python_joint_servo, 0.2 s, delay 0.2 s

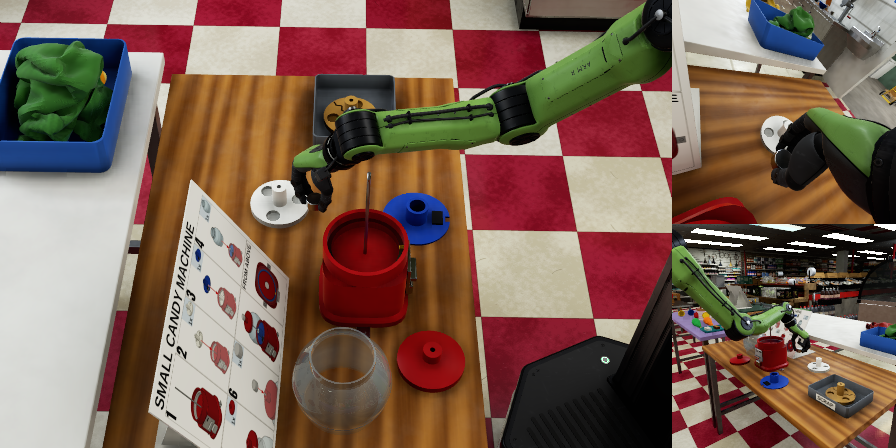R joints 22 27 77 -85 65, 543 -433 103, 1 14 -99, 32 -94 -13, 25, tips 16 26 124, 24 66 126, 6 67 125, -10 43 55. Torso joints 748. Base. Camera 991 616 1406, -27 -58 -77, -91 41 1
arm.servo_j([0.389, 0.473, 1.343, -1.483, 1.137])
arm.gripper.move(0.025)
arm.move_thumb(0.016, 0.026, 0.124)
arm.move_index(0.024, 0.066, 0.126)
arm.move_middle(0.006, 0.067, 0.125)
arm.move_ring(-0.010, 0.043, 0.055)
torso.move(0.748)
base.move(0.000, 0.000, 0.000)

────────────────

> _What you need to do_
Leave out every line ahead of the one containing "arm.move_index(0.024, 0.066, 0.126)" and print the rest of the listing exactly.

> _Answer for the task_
arm.move_index(0.024, 0.066, 0.126)
arm.move_middle(0.006, 0.067, 0.125)
arm.move_ring(-0.010, 0.043, 0.055)
torso.move(0.748)
base.move(0.000, 0.000, 0.000)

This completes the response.